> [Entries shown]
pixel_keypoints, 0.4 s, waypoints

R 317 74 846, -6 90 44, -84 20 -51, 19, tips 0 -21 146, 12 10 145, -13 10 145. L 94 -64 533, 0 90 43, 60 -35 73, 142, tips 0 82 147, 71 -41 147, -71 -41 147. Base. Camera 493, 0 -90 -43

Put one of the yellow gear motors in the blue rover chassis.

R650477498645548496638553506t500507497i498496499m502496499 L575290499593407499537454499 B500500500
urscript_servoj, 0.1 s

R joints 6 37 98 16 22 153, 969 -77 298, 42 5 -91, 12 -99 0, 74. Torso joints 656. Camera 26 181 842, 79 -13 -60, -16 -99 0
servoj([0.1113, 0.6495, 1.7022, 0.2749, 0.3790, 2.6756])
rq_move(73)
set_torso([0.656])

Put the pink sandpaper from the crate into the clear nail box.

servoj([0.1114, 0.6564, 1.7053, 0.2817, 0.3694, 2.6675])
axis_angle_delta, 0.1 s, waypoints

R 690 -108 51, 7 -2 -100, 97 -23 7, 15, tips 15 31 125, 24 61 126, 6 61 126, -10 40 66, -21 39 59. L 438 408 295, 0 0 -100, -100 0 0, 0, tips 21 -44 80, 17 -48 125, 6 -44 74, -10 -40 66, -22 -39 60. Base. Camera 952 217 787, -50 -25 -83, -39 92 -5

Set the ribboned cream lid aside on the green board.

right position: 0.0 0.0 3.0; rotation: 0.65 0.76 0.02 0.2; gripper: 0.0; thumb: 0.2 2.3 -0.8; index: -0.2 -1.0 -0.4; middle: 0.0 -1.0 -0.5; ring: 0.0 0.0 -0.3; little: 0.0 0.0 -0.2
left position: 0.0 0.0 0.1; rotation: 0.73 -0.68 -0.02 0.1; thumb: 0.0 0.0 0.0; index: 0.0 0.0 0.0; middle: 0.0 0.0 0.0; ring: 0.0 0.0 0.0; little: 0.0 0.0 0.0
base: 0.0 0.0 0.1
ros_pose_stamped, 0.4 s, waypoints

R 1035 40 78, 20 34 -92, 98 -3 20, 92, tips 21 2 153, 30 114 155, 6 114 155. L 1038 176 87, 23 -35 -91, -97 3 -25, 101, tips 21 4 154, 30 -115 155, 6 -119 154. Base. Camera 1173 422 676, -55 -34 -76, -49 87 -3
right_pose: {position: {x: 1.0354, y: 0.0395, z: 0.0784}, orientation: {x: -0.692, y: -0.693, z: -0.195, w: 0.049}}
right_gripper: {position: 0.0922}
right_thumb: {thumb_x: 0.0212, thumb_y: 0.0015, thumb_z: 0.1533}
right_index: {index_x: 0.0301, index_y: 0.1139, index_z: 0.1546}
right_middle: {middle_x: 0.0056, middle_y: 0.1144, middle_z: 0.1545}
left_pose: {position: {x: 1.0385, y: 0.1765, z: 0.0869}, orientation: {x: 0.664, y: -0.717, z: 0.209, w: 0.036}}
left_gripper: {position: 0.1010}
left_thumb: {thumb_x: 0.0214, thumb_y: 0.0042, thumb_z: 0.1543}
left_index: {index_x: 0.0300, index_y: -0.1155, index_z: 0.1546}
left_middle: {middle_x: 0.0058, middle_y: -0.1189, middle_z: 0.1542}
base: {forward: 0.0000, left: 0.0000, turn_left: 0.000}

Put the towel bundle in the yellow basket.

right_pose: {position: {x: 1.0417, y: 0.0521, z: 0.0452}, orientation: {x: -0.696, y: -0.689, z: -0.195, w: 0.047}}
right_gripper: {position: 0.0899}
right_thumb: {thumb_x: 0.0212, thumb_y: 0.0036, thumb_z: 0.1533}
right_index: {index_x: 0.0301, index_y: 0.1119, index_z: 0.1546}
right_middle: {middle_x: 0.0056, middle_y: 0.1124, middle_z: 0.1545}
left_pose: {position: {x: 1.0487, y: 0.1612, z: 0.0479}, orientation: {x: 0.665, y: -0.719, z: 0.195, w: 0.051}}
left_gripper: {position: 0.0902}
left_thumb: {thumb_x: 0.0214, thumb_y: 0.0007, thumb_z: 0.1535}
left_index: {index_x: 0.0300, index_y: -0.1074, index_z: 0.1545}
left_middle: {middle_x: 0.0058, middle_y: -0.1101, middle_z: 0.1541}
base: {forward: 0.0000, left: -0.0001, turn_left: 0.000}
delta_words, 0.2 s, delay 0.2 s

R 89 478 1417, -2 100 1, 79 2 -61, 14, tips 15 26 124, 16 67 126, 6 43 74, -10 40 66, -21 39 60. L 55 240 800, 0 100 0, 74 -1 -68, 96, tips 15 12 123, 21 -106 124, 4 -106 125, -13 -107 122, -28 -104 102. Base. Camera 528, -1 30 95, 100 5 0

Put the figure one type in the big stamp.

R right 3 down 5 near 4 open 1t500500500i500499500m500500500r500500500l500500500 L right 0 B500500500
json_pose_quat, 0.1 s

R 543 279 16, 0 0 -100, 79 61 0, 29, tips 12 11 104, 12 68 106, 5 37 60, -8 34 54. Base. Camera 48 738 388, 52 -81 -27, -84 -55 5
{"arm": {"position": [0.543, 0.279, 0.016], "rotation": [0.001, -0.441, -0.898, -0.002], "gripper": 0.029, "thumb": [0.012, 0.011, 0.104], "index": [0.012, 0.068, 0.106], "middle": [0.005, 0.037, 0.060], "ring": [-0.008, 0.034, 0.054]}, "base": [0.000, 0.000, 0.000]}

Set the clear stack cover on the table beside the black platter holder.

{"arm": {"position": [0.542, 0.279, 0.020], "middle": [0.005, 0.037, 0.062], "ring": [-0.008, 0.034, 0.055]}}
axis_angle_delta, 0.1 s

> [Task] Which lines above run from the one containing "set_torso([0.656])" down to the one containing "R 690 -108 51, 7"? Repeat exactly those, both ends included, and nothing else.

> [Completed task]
set_torso([0.656])

Put the pink sandpaper from the crate into the clear nail box.

servoj([0.1114, 0.6564, 1.7053, 0.2817, 0.3694, 2.6675])
axis_angle_delta, 0.1 s, waypoints

R 690 -108 51, 7 -2 -100, 97 -23 7, 15, tips 15 31 125, 24 61 126, 6 61 126, -10 40 66, -21 39 59. L 438 408 295, 0 0 -100, -100 0 0, 0, tips 21 -44 80, 17 -48 125, 6 -44 74, -10 -40 66, -22 -39 60. Base. Camera 952 217 787, -50 -25 -83, -39 92 -5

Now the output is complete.